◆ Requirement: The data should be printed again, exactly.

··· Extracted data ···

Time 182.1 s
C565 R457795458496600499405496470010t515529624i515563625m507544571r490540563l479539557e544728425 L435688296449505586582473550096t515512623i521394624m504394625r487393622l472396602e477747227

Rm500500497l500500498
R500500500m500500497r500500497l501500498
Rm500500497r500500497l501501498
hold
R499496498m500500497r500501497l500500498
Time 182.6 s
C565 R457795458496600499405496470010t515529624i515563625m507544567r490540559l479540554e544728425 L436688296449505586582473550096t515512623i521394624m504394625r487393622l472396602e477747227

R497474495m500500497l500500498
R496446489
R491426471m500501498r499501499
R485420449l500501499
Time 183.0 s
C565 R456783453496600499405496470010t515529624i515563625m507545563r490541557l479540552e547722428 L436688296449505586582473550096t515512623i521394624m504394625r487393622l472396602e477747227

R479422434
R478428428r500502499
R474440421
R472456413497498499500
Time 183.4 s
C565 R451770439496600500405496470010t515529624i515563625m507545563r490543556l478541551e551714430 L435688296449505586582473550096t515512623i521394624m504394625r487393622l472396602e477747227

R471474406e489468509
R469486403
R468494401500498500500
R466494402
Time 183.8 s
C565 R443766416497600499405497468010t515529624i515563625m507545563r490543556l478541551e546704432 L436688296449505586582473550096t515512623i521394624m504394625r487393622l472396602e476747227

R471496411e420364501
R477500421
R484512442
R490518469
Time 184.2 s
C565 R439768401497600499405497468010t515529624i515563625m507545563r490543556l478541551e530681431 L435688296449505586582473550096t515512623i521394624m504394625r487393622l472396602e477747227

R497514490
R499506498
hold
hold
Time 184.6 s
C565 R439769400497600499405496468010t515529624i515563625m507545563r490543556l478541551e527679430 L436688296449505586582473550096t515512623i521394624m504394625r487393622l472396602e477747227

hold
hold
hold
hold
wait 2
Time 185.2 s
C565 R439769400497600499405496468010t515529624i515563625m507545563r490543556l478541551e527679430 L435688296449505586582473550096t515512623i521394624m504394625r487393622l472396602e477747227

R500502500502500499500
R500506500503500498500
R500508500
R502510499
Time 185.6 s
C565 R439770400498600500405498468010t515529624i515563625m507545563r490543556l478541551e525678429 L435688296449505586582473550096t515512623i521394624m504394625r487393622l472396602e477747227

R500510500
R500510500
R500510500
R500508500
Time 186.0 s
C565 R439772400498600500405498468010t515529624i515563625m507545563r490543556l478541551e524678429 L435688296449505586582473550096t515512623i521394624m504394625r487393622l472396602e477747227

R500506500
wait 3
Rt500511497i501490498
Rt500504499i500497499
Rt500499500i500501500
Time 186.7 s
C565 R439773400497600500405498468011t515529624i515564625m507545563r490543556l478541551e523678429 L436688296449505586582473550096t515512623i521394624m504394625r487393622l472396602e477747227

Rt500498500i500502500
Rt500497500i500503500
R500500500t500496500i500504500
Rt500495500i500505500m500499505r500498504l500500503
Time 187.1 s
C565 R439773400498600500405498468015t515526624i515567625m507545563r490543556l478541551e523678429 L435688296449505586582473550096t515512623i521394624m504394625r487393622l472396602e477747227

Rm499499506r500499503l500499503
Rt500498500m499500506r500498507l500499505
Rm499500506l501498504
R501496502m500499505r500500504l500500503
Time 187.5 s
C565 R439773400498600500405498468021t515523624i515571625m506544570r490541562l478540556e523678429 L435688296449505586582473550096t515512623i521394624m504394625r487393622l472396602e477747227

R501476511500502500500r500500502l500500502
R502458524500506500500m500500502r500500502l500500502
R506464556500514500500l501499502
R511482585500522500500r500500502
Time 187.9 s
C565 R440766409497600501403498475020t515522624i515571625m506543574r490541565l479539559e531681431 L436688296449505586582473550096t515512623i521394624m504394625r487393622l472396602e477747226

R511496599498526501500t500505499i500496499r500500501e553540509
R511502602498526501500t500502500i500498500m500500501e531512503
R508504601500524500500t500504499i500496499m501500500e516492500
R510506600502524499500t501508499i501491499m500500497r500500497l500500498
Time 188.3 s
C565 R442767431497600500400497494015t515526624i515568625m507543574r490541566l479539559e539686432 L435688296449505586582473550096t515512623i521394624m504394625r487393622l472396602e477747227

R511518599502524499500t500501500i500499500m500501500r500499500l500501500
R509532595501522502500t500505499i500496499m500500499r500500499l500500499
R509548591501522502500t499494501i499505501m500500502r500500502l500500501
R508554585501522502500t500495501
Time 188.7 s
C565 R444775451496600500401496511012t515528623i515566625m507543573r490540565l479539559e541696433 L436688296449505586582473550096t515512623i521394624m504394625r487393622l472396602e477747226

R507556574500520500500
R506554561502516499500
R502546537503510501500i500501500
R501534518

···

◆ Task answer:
Time 182.1 s
C565 R457795458496600499405496470010t515529624i515563625m507544571r490540563l479539557e544728425 L435688296449505586582473550096t515512623i521394624m504394625r487393622l472396602e477747227

Rm500500497l500500498
R500500500m500500497r500500497l501500498
Rm500500497r500500497l501501498
hold
R499496498m500500497r500501497l500500498
Time 182.6 s
C565 R457795458496600499405496470010t515529624i515563625m507544567r490540559l479540554e544728425 L436688296449505586582473550096t515512623i521394624m504394625r487393622l472396602e477747227

R497474495m500500497l500500498
R496446489
R491426471m500501498r499501499
R485420449l500501499
Time 183.0 s
C565 R456783453496600499405496470010t515529624i515563625m507545563r490541557l479540552e547722428 L436688296449505586582473550096t515512623i521394624m504394625r487393622l472396602e477747227

R479422434
R478428428r500502499
R474440421
R472456413497498499500
Time 183.4 s
C565 R451770439496600500405496470010t515529624i515563625m507545563r490543556l478541551e551714430 L435688296449505586582473550096t515512623i521394624m504394625r487393622l472396602e477747227

R471474406e489468509
R469486403
R468494401500498500500
R466494402
Time 183.8 s
C565 R443766416497600499405497468010t515529624i515563625m507545563r490543556l478541551e546704432 L436688296449505586582473550096t515512623i521394624m504394625r487393622l472396602e476747227

R471496411e420364501
R477500421
R484512442
R490518469
Time 184.2 s
C565 R439768401497600499405497468010t515529624i515563625m507545563r490543556l478541551e530681431 L435688296449505586582473550096t515512623i521394624m504394625r487393622l472396602e477747227

R497514490
R499506498
hold
hold
Time 184.6 s
C565 R439769400497600499405496468010t515529624i515563625m507545563r490543556l478541551e527679430 L436688296449505586582473550096t515512623i521394624m504394625r487393622l472396602e477747227

hold
hold
hold
hold
wait 2
Time 185.2 s
C565 R439769400497600499405496468010t515529624i515563625m507545563r490543556l478541551e527679430 L435688296449505586582473550096t515512623i521394624m504394625r487393622l472396602e477747227

R500502500502500499500
R500506500503500498500
R500508500
R502510499
Time 185.6 s
C565 R439770400498600500405498468010t515529624i515563625m507545563r490543556l478541551e525678429 L435688296449505586582473550096t515512623i521394624m504394625r487393622l472396602e477747227

R500510500
R500510500
R500510500
R500508500
Time 186.0 s
C565 R439772400498600500405498468010t515529624i515563625m507545563r490543556l478541551e524678429 L435688296449505586582473550096t515512623i521394624m504394625r487393622l472396602e477747227

R500506500
wait 3
Rt500511497i501490498
Rt500504499i500497499
Rt500499500i500501500
Time 186.7 s
C565 R439773400497600500405498468011t515529624i515564625m507545563r490543556l478541551e523678429 L436688296449505586582473550096t515512623i521394624m504394625r487393622l472396602e477747227

Rt500498500i500502500
Rt500497500i500503500
R500500500t500496500i500504500
Rt500495500i500505500m500499505r500498504l500500503
Time 187.1 s
C565 R439773400498600500405498468015t515526624i515567625m507545563r490543556l478541551e523678429 L435688296449505586582473550096t515512623i521394624m504394625r487393622l472396602e477747227

Rm499499506r500499503l500499503
Rt500498500m499500506r500498507l500499505
Rm499500506l501498504
R501496502m500499505r500500504l500500503
Time 187.5 s
C565 R439773400498600500405498468021t515523624i515571625m506544570r490541562l478540556e523678429 L435688296449505586582473550096t515512623i521394624m504394625r487393622l472396602e477747227

R501476511500502500500r500500502l500500502
R502458524500506500500m500500502r500500502l500500502
R506464556500514500500l501499502
R511482585500522500500r500500502
Time 187.9 s
C565 R440766409497600501403498475020t515522624i515571625m506543574r490541565l479539559e531681431 L436688296449505586582473550096t515512623i521394624m504394625r487393622l472396602e477747226

R511496599498526501500t500505499i500496499r500500501e553540509
R511502602498526501500t500502500i500498500m500500501e531512503
R508504601500524500500t500504499i500496499m501500500e516492500
R510506600502524499500t501508499i501491499m500500497r500500497l500500498
Time 188.3 s
C565 R442767431497600500400497494015t515526624i515568625m507543574r490541566l479539559e539686432 L435688296449505586582473550096t515512623i521394624m504394625r487393622l472396602e477747227

R511518599502524499500t500501500i500499500m500501500r500499500l500501500
R509532595501522502500t500505499i500496499m500500499r500500499l500500499
R509548591501522502500t499494501i499505501m500500502r500500502l500500501
R508554585501522502500t500495501
Time 188.7 s
C565 R444775451496600500401496511012t515528623i515566625m507543573r490540565l479539559e541696433 L436688296449505586582473550096t515512623i521394624m504394625r487393622l472396602e477747226

R507556574500520500500
R506554561502516499500
R502546537503510501500i500501500
R501534518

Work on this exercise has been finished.